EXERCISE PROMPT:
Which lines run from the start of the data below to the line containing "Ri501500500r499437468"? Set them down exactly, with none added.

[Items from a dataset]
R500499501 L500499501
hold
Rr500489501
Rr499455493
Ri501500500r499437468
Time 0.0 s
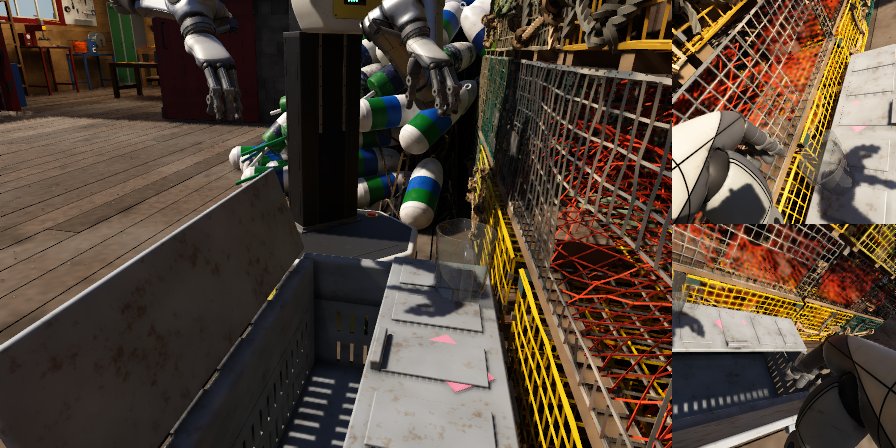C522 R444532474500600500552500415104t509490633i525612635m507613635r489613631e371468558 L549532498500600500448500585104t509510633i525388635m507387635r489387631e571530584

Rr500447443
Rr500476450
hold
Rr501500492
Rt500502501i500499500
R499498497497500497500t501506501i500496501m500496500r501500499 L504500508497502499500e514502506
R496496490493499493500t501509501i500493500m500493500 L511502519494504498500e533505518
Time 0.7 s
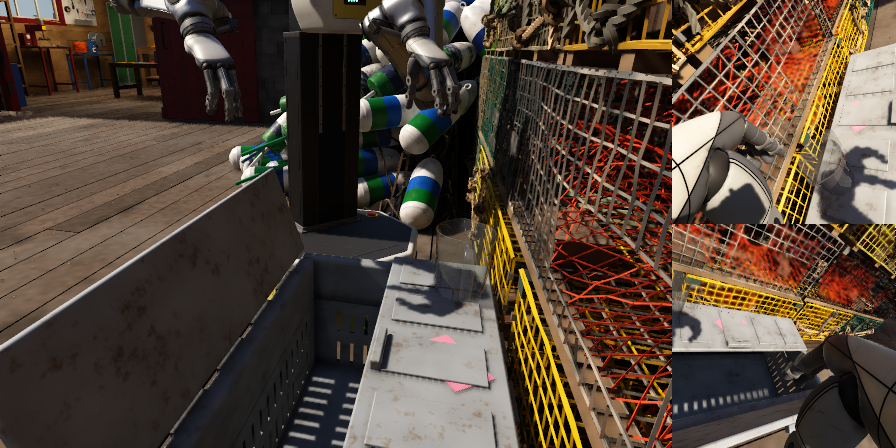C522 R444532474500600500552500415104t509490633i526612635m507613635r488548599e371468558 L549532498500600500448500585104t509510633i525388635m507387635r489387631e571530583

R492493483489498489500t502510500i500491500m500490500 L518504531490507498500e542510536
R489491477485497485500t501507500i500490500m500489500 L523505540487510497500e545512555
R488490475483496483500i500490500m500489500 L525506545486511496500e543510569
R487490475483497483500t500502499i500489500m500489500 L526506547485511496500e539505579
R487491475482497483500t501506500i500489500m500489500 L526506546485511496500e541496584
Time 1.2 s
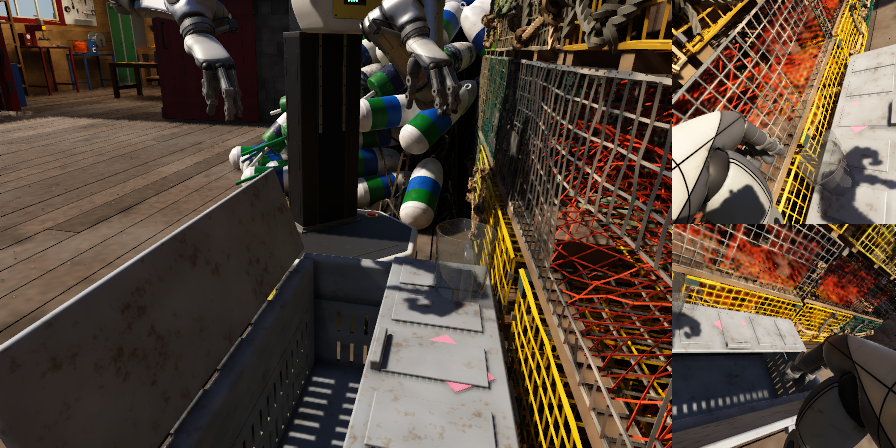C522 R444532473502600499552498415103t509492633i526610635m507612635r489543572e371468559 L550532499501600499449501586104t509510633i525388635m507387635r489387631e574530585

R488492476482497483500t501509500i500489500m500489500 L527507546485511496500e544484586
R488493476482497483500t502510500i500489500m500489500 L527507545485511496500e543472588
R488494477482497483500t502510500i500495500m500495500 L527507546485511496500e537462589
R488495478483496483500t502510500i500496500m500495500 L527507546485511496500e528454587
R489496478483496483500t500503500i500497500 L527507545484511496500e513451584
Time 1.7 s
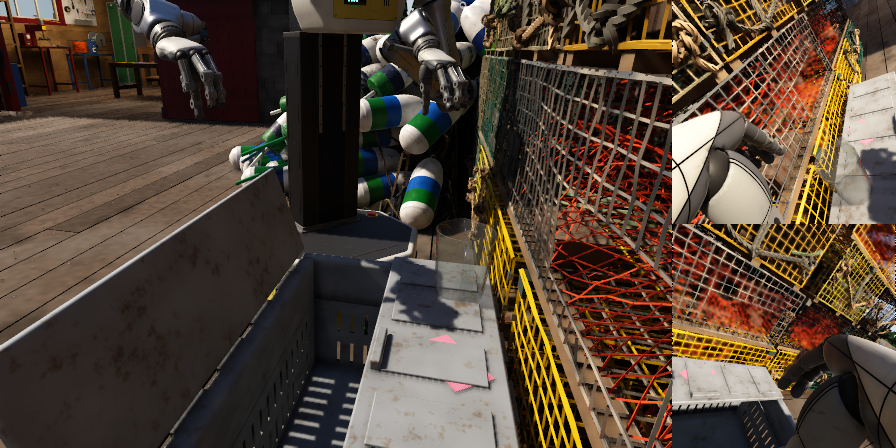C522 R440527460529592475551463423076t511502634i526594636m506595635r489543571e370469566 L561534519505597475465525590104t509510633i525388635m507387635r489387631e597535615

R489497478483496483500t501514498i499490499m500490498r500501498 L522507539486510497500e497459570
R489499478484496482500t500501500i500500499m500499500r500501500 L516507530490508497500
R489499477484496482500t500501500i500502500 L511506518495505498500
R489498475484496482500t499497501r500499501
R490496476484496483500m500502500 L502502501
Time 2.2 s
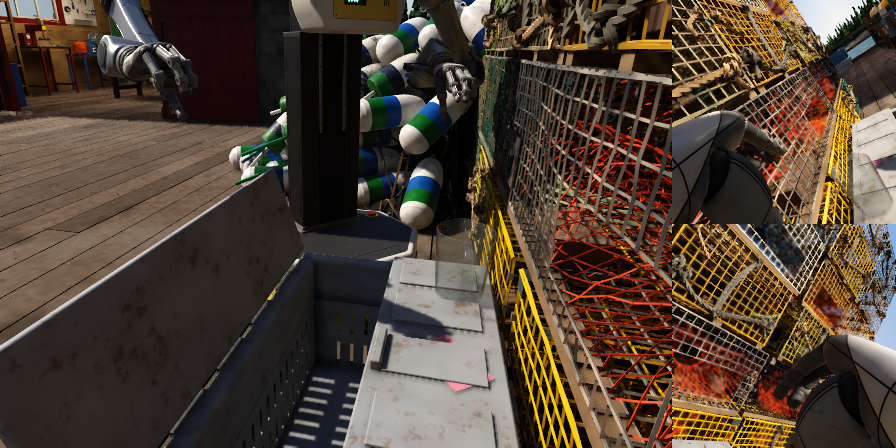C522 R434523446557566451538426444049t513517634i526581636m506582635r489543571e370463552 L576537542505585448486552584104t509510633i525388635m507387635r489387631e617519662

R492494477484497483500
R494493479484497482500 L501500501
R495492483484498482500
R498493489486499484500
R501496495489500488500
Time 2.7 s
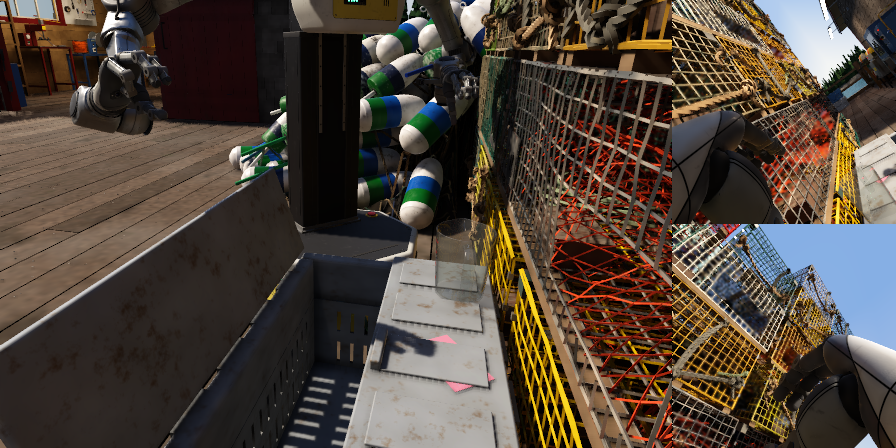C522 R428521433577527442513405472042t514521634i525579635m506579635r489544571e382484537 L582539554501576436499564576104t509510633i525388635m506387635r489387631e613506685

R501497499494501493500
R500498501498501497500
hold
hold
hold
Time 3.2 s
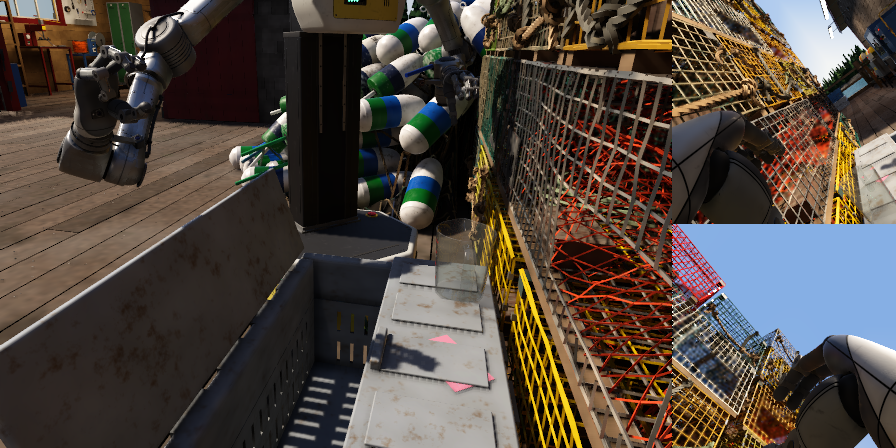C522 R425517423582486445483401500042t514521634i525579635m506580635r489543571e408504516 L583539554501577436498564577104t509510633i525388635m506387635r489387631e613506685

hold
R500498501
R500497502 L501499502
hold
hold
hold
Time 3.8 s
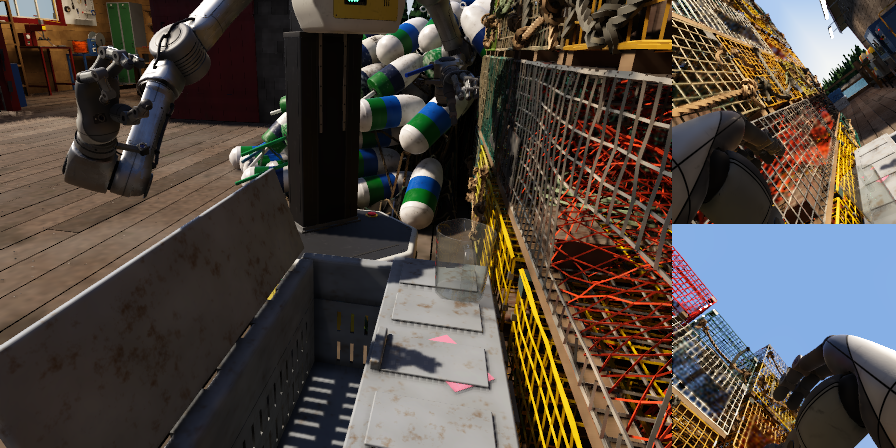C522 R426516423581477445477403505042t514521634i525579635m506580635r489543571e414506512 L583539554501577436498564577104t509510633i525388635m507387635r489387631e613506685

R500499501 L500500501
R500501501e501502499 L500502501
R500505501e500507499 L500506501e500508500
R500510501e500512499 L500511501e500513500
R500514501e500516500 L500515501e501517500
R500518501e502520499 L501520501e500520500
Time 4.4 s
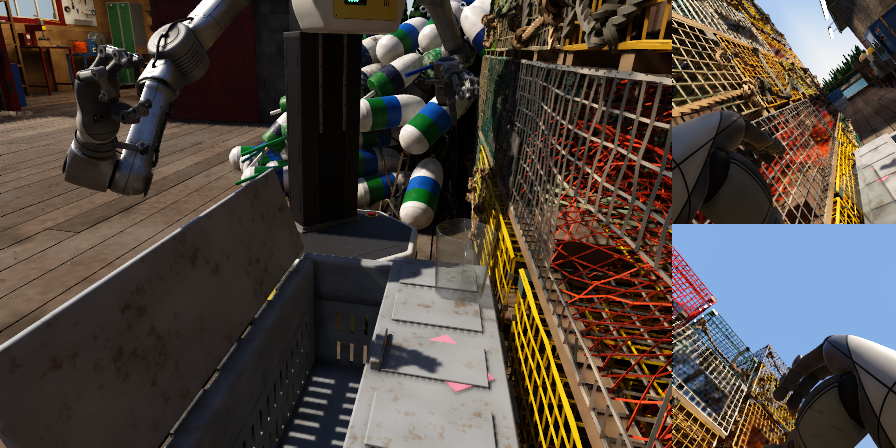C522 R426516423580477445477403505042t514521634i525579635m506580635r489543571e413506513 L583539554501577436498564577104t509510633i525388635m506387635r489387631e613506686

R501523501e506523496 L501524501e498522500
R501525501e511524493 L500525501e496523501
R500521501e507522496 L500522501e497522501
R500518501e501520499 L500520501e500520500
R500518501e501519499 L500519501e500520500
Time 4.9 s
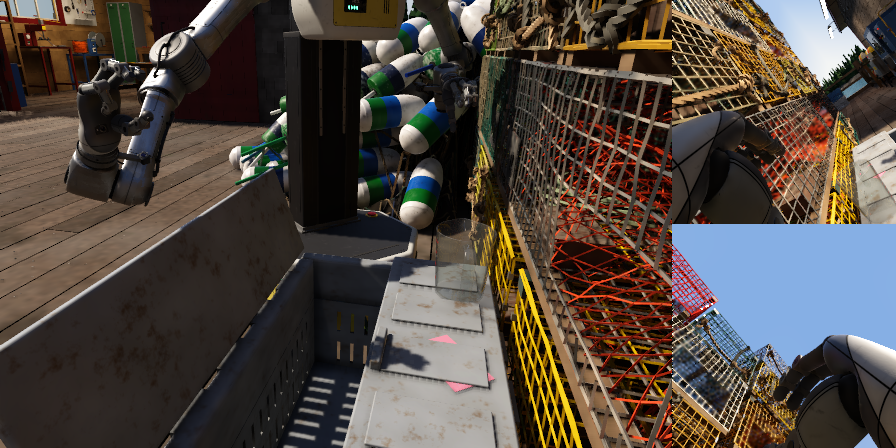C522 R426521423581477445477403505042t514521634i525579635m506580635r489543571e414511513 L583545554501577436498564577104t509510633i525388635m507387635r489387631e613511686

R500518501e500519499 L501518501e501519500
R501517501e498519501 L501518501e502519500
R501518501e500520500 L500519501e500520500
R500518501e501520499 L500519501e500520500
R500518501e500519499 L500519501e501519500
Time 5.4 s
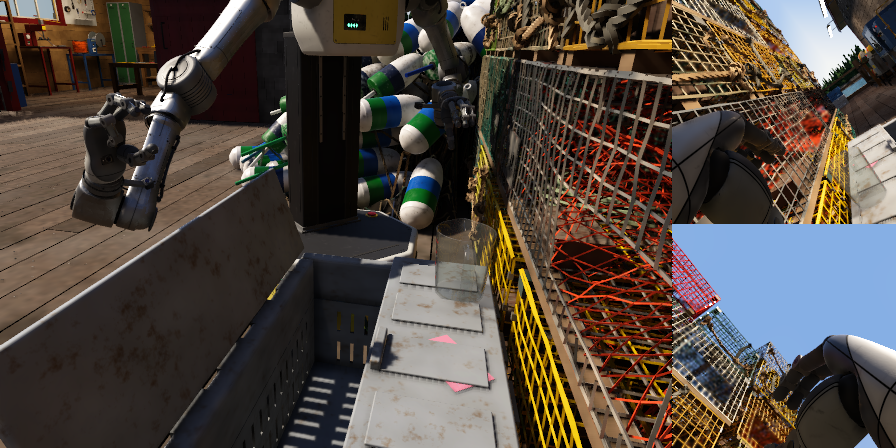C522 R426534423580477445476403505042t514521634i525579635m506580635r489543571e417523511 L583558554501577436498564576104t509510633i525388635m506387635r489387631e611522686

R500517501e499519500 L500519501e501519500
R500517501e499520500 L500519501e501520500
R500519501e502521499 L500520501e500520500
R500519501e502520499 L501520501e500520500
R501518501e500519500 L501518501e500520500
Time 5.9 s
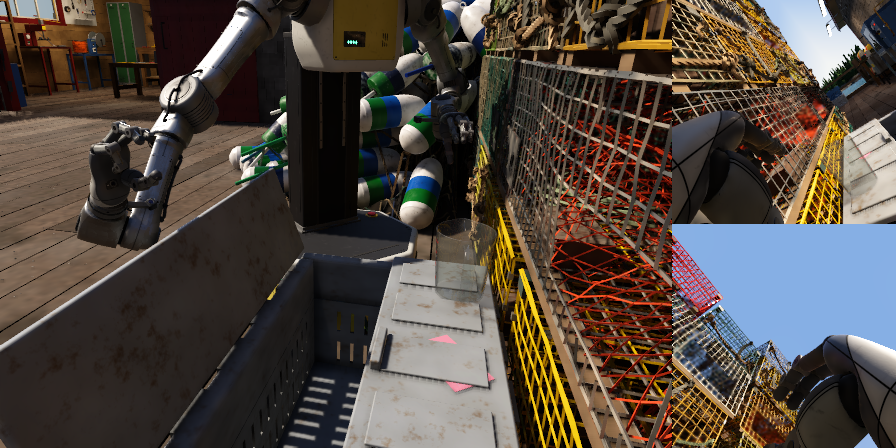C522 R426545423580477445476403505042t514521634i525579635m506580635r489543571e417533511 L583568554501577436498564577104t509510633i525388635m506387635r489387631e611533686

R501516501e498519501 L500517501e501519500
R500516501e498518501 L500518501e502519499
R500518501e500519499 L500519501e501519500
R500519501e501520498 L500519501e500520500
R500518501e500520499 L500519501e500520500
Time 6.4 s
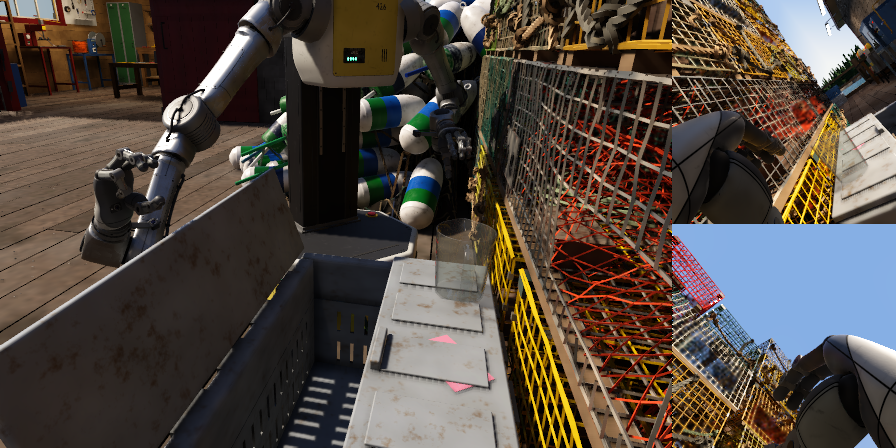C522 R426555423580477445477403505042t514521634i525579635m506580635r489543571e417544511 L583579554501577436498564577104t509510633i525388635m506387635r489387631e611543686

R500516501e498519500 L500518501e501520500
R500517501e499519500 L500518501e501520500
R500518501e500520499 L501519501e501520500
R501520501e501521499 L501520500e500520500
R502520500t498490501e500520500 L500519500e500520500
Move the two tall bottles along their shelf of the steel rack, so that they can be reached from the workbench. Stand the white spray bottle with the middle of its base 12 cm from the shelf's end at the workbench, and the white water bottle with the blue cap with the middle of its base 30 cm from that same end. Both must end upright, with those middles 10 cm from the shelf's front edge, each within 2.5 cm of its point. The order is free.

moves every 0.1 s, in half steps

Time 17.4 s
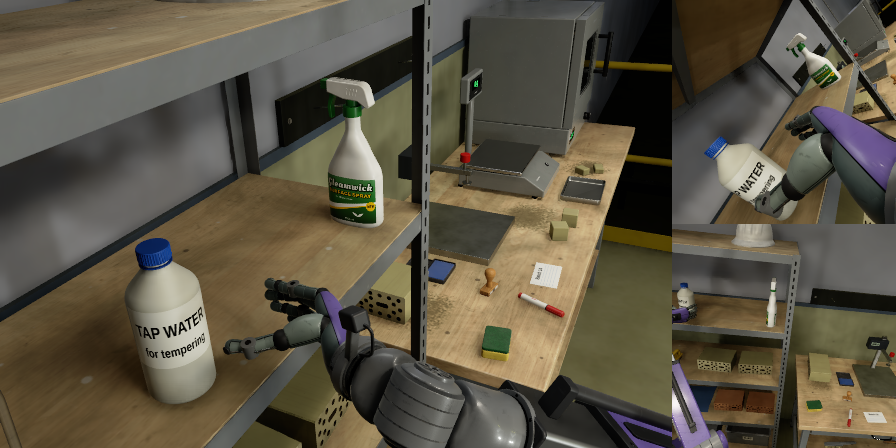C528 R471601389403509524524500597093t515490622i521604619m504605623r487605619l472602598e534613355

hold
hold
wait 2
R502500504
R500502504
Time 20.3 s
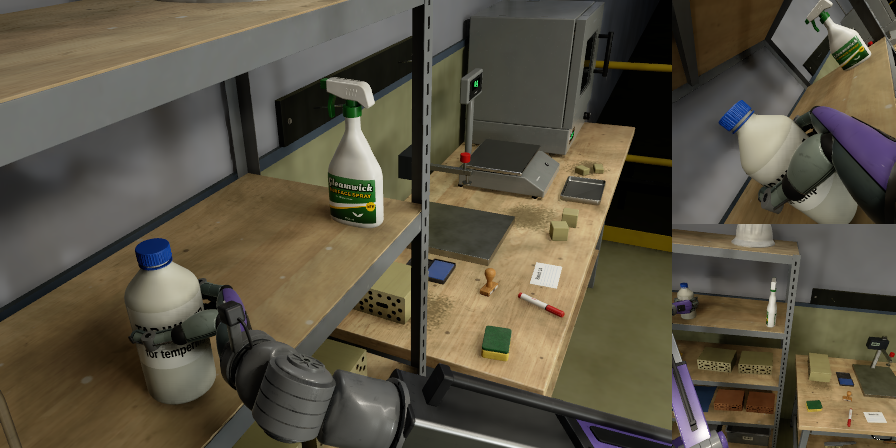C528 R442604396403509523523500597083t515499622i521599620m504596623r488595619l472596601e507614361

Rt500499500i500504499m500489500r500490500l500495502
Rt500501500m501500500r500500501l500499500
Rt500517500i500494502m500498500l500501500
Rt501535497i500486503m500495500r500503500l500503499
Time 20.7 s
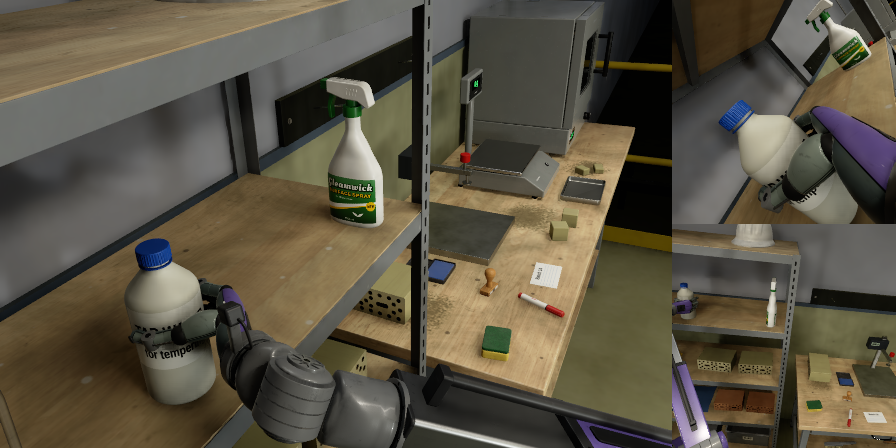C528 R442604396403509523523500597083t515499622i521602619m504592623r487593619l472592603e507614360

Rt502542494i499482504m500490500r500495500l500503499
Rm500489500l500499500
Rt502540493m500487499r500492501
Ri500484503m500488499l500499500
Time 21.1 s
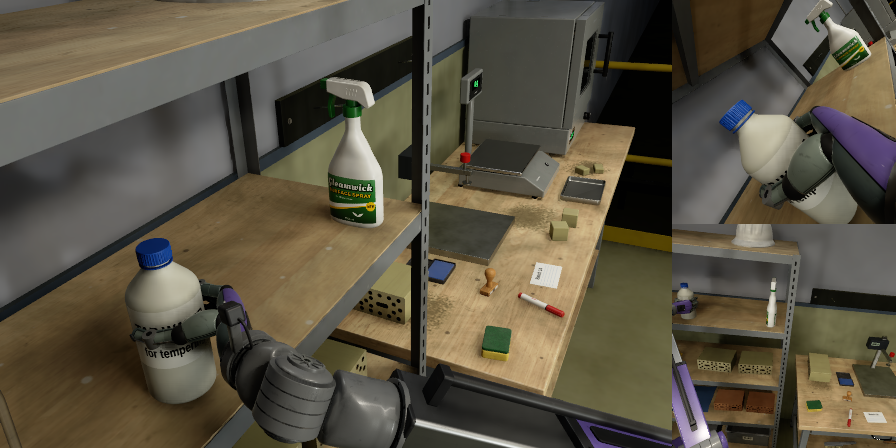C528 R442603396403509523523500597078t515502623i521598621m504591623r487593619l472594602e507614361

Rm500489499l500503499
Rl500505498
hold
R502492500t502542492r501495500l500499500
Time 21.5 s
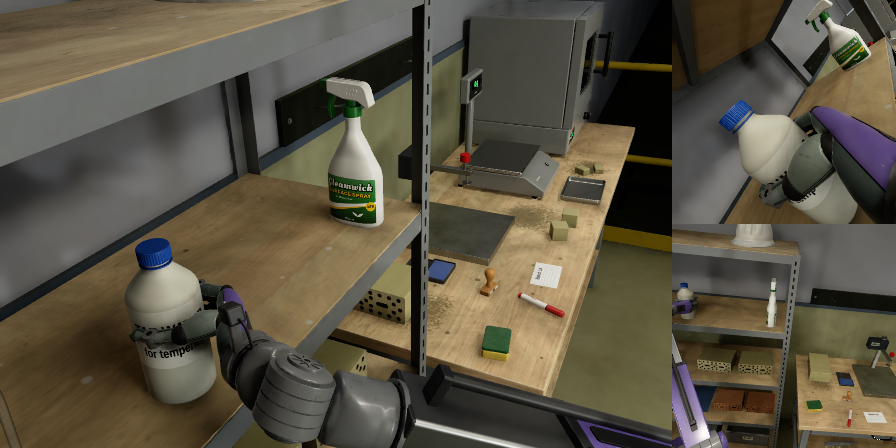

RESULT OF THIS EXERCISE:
R500499501 L500499501
hold
Rr500489501
Rr499455493
Ri501500500r499437468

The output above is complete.